Первооснова идеи пассионарности — воистину христианское убеждение, что общество (народ, этнос) способно быть единотельным существом. Ландшафты, муссоны, солнечный ветер, перемены в растительном и животном мире, сдвиги в органике человека в итоге природных перемен претворяют иногда роды, племена — с их лошадьми, овцами, рабами и же­нами — в единое гигантское существо. Подобно Левиафану, который только и делает что бороздит океаны, превращая воды в «кипящую мазь», сплоченный этнос снимается с обжитых мест и бесцельно движется, движется, движется. Кочевье будоражит оседлых, сбивает их в табун, в табуне выделяются особи, за которыми идут остальные — иногда к молочным рекам с кисельными берегами, а иногда к обрыву.
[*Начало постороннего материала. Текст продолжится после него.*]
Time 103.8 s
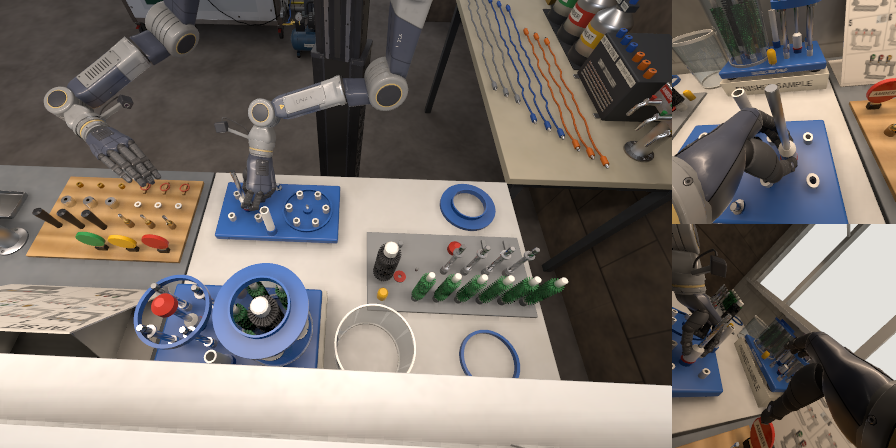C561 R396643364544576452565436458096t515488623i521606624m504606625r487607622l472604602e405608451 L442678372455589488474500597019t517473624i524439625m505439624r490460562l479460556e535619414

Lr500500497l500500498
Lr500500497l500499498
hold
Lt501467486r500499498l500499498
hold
В пассионарности принято усматривать некоторое высокое назначение и личный выбор, что, по-моему, вполне чуждо гумилевской мысли. Пассионарность страдательна в двух смыслах: она не избираема, а получаема по рождению и заражению, и она причиняет страдания.

Когда миллионы людей вынуждены бросать свои избы, переселяясь в городские трущобы, они вынуждены и впасть в свальную жизнь с общим кровообменом (вши, клопы, комары, блохи), общим строем чувств («инстинкты толпы», «поведение толпы»). В дыхании человека присутствует адреналин. Ничтожные доли этого гормона влияют на настроение и поведение.
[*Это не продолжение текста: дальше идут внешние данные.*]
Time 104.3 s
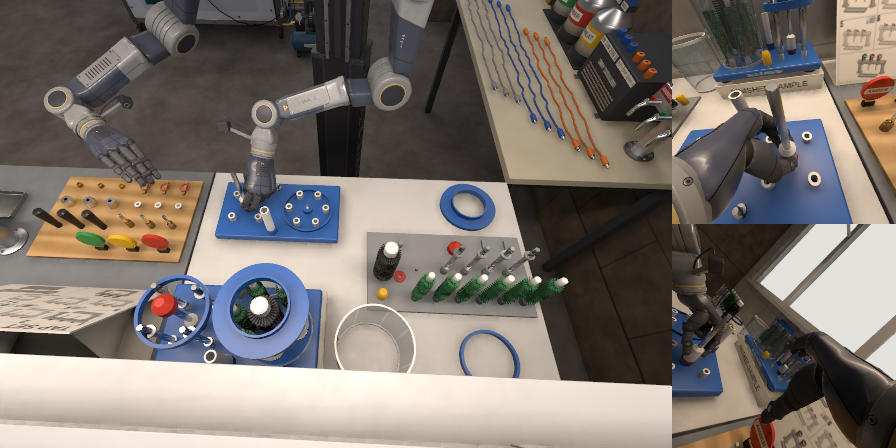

Поездка в автобусе на службу сливает воедино метаболику отдельных граждан не меньше, чем утренняя совместная пробежка рабочих муравьев. Великую победу над фашизмом одержало население бараков и коммуналок. Вытеснение трущоб хрущобами сделало невозможным великое переселение народа, последнее из которых увенчалось взятием Берлина. Вернее, ос­воением целинных и залежных земель.

Смысл пассионарности — в избавлении от нее. Охваченные пассионарностью катятся по безбрежным просторам, подобно тому как охваченные огнем катаются по земле. Пламя сбито, и, если не наступил вечный покой, рано или поздно придет спокойствие. К счастью, не все возможности перестать быть летунами обязательно летальны.

Очевидно, не каждому по душе беспассионарная жизнь. В ней нет места сверхценным идеям и чьим-то харизмам. Новых савонаролл атилл, лениных и гитлеров окорачивает выбор: или плавай, подобно нарциссу, в своей ограниченной проруби, или, пожалуйста, бейся на здоровье в белом саване об искристый лёд.

Напрасно уличают Л.Н.Гумилева в потайном национализме и неуважении к заслуженным нацменьшинствам: из его учения ясно следует, что этносы и нации уходят, люди остаются. Смертность народа есть подтверждение и про­явление бессмертия человека. До конца истории доживут не русские или американцы, не эллины или иудеи, а вы или я, или наши дети и внуки. Разве не это писал апостол Павел?

Не должно нам уповать на стайную судьбу, видеть в отдельных людях заложников выживания нации. Не нужно уповать и на вождей: харизматик в пассионарном существовании опаснее, а в нормальной жизни хуже маразматика.

Русские в истекшем столетии много двигались скопом: туда-сюда, обратно, тебе и мне приятно. На это и надежда: история показывает, что от пассионарности отдыхают веками.

Так что, думаю, не ходить нам на Восток. Посидим-поохаем толику лет у себя дома, в Европе. Отдышимся, поживём оседло, займемся своим делом. Именно своим. Каждый — своим. И не ради чужого харизматизма, а ради собственного прагматизма.